Senza nuvole che ne contrastassero
l'intensità. Rosso. Per le strade deserte. Sulle statue
imponenti del Dominus, ormai quasi tutte
decapitate e mutilate. Nei manifesti dei mille divieti e delle
corrispondenti pene e punizioni per i
trasgressori, ora vandalizzati da insulti ed oscenità.

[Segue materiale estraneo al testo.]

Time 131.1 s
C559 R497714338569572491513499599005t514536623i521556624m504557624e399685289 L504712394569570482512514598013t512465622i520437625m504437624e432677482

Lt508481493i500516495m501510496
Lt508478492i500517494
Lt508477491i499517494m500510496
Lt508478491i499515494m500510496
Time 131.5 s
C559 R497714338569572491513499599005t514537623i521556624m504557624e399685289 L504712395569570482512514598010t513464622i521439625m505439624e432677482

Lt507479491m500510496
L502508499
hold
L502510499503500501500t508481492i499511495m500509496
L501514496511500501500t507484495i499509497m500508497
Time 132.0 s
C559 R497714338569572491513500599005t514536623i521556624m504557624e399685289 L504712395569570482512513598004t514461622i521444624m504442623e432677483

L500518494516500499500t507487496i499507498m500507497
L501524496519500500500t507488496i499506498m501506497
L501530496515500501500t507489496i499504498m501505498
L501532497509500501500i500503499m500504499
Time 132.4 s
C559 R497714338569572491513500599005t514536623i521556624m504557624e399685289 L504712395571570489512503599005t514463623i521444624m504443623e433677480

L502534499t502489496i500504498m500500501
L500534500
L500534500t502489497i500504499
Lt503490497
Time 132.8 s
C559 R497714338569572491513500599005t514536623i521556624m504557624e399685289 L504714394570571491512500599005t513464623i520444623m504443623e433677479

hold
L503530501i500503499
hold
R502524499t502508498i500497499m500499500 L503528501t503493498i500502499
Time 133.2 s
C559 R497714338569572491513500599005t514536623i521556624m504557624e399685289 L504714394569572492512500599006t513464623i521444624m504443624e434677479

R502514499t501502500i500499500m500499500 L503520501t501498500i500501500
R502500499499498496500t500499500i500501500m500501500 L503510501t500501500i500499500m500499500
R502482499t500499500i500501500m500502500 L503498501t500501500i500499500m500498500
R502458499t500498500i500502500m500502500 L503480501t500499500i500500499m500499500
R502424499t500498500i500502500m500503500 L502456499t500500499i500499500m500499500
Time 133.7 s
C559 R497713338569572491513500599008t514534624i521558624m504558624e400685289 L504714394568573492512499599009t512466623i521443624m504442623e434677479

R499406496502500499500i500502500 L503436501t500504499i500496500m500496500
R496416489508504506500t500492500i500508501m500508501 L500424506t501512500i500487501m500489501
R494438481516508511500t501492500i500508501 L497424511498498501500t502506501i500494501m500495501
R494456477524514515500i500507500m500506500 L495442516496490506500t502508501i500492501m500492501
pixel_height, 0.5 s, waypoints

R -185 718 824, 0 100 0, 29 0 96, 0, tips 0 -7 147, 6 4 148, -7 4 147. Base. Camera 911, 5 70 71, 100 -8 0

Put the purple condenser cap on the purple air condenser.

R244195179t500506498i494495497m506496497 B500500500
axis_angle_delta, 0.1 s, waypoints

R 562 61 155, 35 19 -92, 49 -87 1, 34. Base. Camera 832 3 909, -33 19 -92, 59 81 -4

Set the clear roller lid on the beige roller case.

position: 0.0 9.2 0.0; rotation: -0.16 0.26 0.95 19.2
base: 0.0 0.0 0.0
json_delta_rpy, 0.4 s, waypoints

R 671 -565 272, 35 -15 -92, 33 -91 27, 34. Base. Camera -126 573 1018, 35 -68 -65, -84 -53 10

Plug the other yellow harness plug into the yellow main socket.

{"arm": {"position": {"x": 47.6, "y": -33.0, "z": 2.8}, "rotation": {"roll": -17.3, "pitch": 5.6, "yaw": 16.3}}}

L'odore della vendetta si respirava come
ossigeno.
Il comandante Lyam si guardava intorno mentre si allontanava,
zoppicando lievemente, dal cuore
della battaglia. La vendetta era davvero ovunque. Gli scorreva nelle
arterie, pompata direttamente
dal battito cardiaco. L'avvertiva con tutti e cinque i sensi. La vedeva
nei colori violenti del
tramonto, l'annusava nell'aria, l'udiva nelle urla alle sue spalle,
nelle esplosioni, negli spari, la
toccava sul manico del coltello stretto nella mano sinistra che
vomitava sangue militare, ne sentiva
il sapore in bocca. Non era affatto dolce. Acre, secco, con un vago
aroma di ferro.
Sangue.
Erano stati i suoi genitori ad insegnargli che nessuna situazione era
mai abbastanza disperata da
poter giustificare l'istinto di uccidere, che il dolore di una vita
umana sulla coscienza lacera l'anima
più delle fiamme del rogo. Nella loro vita erano sempre
stati coerenti. Loro non avevano cercato
vendetta quando su quel rogo c'era finita la loro figlia minore.
Anna. Sua sorella.
Lei insieme a decine di donne e uomini innocenti.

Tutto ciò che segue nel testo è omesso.